Ireland Prevents Bank Bonus Payout
The New York Times reports:
LONDON — Allied Irish Banks, the lender that is being bailed out by the government, has decided not to award senior staff about 40 million euros ($53 million) in bonuses for 2008 after the country’s finance ministry intervened late Monday.
Ireland’s finance minister, Brian Lenihan, told RTE radio on Tuesday that it was “galling to think” that at a time when taxpayers were investing in the bank, 36 million to 40 million euros “would be paid out of that bank to employees in respect to bonuses during a period that the bank got itself into the difficulties it is now in.”
The bank has already received 3.5 billion euros in government aid.
The ministry acted after months of public outrage over the bonuses to be paid to 2,400 senior bank managers at a time when Ireland was seeking an international bailout of 85 billion euros, largely because of weaknesses in its banking sector. In a letter Monday to the Allied Irish board, Mr. Lenihan said that further cash injections by the government — which the bank desperately needs — were dependent on the condition that no bonuses be paid.
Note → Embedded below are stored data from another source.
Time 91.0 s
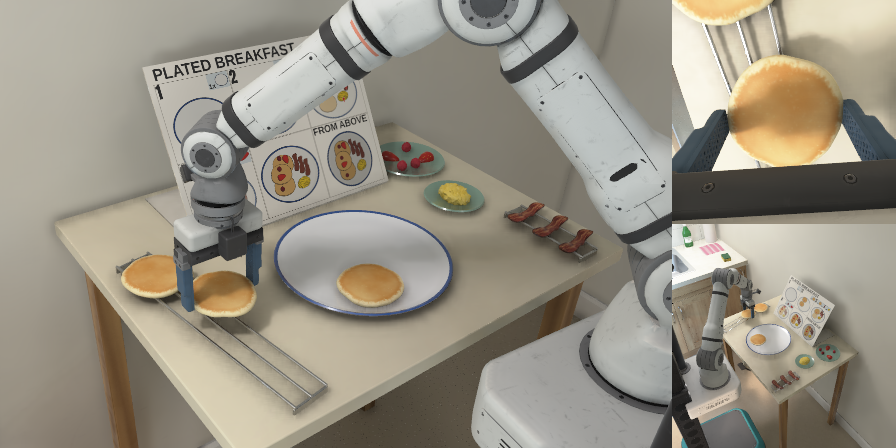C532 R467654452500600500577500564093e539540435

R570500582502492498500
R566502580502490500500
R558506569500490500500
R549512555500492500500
“The provision of further state funding to A.I.B. will be conditional, inter alia, on the nonpayment of any bonuses, no matter when they may have been earned,” Mr. Lenihan wrote. He told the cabinet at a meeting Tuesday that the provision on the bonuses would be added to a bank restructuring bill being discussed.
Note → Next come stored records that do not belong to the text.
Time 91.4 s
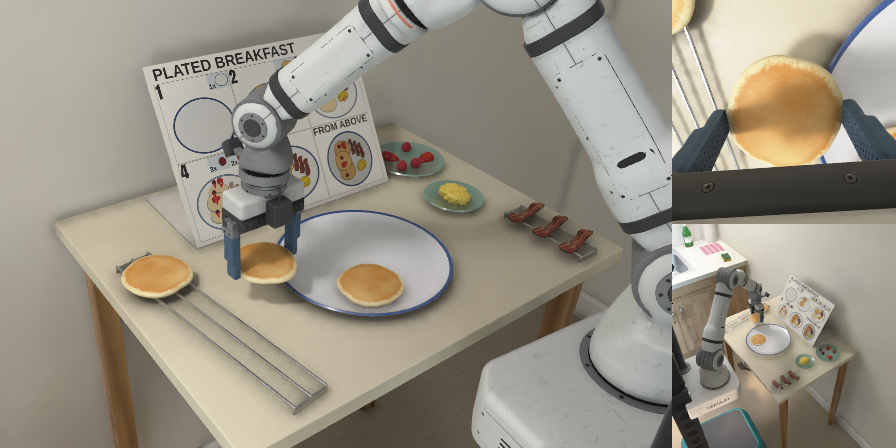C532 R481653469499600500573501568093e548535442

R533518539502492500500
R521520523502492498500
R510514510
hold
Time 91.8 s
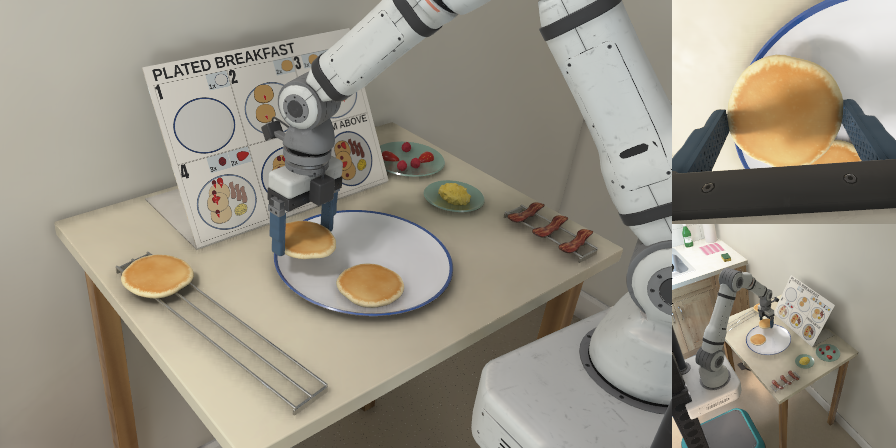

The legislation, which is to be debated by lawmakers on Wednesday and could take effect by the end of the week, would allow the government to shrink the banks and restructure the financial sector.
Some analysts were quick to ask why it took the government so long to step in. Mr. Lenihan said the government first had to consider several options, including the introduction of a special tax on the bonuses.
“Without a measure of public acceptance, no government could provide support for the banks on the scale needed,” Mr. Lenihan wrote to the Allied Irish Banks board. “The bank could not have continued to operate without this financial support and the employees claiming the bonuses would almost certainly have had their employment contracts terminated.”